The first line of the input file contains integer N — the number of members of the club. ( 2 ≤ N ≤ 100,000 ). Next N lines contain two numbers each — S _i and B _i respectively ( 1 ≤ S _i, B _i ≤ 10 ⁹ ). 

Output

On the first line of the output file print the maximum number of the people that can be invited to the party. On the second line output N integers — numbers of members to be invited in arbitrary order. If several solutions exist, output any one. 

Sample test(s)

Input

4 
1 1 
1 2 
2 1 
2 2 

 

Output

 

2 
1 4 

 

/*
最长上升子序列的变形。

要保证Si和Bi都有严格的递增，再求最长上升子序列的元素排序。（这个S和B给满分。。） 

首先想到的是贪心，以两点都升序排序，排序后从最小的往后加，但是这样忽略了其他的更优解WA的理所当然。。 

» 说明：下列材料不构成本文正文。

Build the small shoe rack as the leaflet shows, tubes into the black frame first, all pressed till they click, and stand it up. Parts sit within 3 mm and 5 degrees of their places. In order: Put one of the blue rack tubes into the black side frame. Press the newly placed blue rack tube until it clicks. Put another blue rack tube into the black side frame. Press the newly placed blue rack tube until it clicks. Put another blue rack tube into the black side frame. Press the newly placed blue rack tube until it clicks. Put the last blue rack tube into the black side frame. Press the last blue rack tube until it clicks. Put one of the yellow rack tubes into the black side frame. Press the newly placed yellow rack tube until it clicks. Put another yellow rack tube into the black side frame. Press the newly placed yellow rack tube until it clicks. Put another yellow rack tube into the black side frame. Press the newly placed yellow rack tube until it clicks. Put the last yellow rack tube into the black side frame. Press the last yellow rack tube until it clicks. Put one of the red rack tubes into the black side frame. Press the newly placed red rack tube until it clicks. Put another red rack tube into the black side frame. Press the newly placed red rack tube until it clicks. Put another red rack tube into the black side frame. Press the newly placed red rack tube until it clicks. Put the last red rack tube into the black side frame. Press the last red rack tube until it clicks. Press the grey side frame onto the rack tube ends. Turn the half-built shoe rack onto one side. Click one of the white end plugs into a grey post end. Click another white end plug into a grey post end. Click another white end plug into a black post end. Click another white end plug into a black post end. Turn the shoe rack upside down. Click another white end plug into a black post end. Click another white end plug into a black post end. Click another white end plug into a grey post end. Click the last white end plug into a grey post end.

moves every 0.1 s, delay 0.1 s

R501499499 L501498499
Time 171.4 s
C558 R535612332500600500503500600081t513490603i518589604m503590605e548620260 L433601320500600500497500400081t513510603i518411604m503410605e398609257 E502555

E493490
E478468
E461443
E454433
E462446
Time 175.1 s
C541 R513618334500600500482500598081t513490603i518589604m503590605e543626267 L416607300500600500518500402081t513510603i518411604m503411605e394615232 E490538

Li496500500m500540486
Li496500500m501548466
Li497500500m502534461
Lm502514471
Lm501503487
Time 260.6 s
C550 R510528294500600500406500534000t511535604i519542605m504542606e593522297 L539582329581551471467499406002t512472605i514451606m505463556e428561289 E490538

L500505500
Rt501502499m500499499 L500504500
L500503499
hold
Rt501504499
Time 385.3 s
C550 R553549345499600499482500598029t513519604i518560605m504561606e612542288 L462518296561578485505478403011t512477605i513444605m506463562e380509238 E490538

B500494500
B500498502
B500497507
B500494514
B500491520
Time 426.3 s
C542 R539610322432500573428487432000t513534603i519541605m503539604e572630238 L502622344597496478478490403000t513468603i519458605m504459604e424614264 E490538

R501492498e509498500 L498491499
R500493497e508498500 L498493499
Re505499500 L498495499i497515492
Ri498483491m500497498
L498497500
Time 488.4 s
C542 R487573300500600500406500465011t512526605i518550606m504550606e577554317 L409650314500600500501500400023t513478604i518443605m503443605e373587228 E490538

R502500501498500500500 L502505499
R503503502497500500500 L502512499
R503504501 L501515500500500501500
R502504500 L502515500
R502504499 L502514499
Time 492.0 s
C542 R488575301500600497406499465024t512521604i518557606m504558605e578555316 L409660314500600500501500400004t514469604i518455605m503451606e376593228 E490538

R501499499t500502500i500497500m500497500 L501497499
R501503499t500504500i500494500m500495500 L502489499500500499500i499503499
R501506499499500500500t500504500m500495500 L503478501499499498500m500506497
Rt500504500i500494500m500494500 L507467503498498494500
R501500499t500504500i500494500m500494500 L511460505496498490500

再后来想了下这题是个背包问题，用dp来记录以这个点结尾的前面的子序列长度，实现过程附图：


以此往下类推



最后得到了一组ans以各个元素结尾的最大的子序列长度

最后这样找出来的顺序就是整个过程最小子序列的顺序，当然一开始id被打乱了，不要忘了把id最后对应一下。

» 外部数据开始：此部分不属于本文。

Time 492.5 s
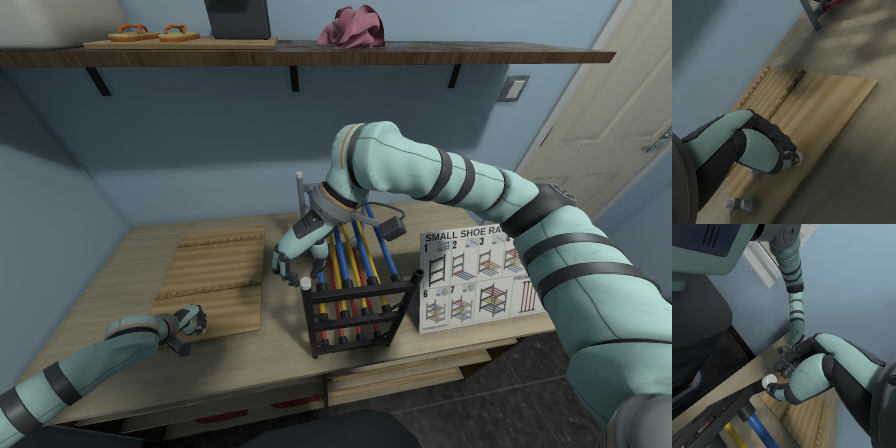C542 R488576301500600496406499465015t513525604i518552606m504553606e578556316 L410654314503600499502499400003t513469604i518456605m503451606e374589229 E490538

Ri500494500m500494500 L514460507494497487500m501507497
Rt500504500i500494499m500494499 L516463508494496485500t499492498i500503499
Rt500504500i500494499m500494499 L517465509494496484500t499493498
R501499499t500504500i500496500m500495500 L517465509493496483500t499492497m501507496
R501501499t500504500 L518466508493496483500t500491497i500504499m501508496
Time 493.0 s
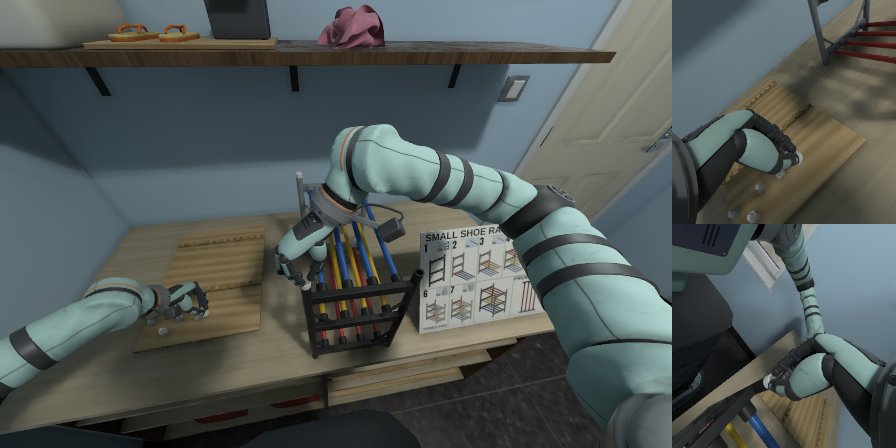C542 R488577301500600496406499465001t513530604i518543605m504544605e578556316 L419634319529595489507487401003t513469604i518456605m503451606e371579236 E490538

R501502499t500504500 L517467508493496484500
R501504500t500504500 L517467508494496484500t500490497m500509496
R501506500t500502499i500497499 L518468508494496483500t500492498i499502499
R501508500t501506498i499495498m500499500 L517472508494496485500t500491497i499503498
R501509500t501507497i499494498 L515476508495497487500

最后还有一个问题就是元素顺序的打印，这里一开始写的递归总有点问题，最后看了下别人的题解借鉴了点用ans标记顺序的思想。 

*/ 

 

 

#include<iostream>
#include<cstdio>
#include<cstring>
#include<algorithm>
#include<cmath>
#define memset(x,y) memset(x,y,sizeof(x))
using namespace std;
#define MX 100005

int dp[MX],ans[MX];
int Prt[MX];
struct node {
	int s,b;
	int id;				//标记实际的输入的顺序
} rel[MX];

int n,len;

int cmp(node a,node b){
	if(a.s==b.s)
		return a.b>b.b;
	return a.s<b.s;
}

int Query(int len,int x){
	int l,r,mid,rt;
	l=0;r=len;		//用二分的方法往前找出到达这个点的前面的最大单调上升序列的最小的值
	while(r>=l){
		mid=(l+r)>>1;
		if(dp[mid]<x){
			rt=mid+1;	//找到比x小的数的后一个位置
			l=mid+1;
		}
		else r=mid-1;
	}
	return rt;
}

int Print(){
	int j=0;
	 for(int i=n;i>=1;i--){
		if(ans[i]==len) {
		    Prt[j++]=rel[i].id; //保存每个数字最小的结果
	    	len--;
		}
	}
	return j;//返回长度
}

int main(){
	while(~scanf("%d",&n)){
	    for(int i=1;i<=n;i++){
			scanf("%d%d",&rel[i].s,&rel[i].b);
			rel[i].id=i;
		}
		memset(ans,0);
		memset(dp,0);
		sort(rel+1,rel+n+1,cmp);   //将得到的所有值按照 s从小到大，b的从大到小排序
		len=1;
		dp[1]=rel[1].b; //dp保存最各个长度的最长单调序列的最大的值
		ans[1]=1;
		int Q;
		for(int i=2;i<=n;i++){
			Q=Query(len,rel[i].b);		//找到比rel[i].b小的最长单调子序列的下一个位置
			ans[i]=Q;				//ans[i]保存以这点为结尾的最长上升子序列的最大长度
			dp[Q]=rel[i].b;				//更新这个位置的最小值
			len=len>Q?len:Q;			//保存最大长度。
		}
		int flag=1;
		printf("%d\n",len);
		int lon=Print();
		for(int i=lon-1;i>=0;i--){
			if(flag)flag=0;
			else printf(" ");
			printf("%d",Prt[i]); //逆序输出。
		}
	puts("");
	}
	return 0;
}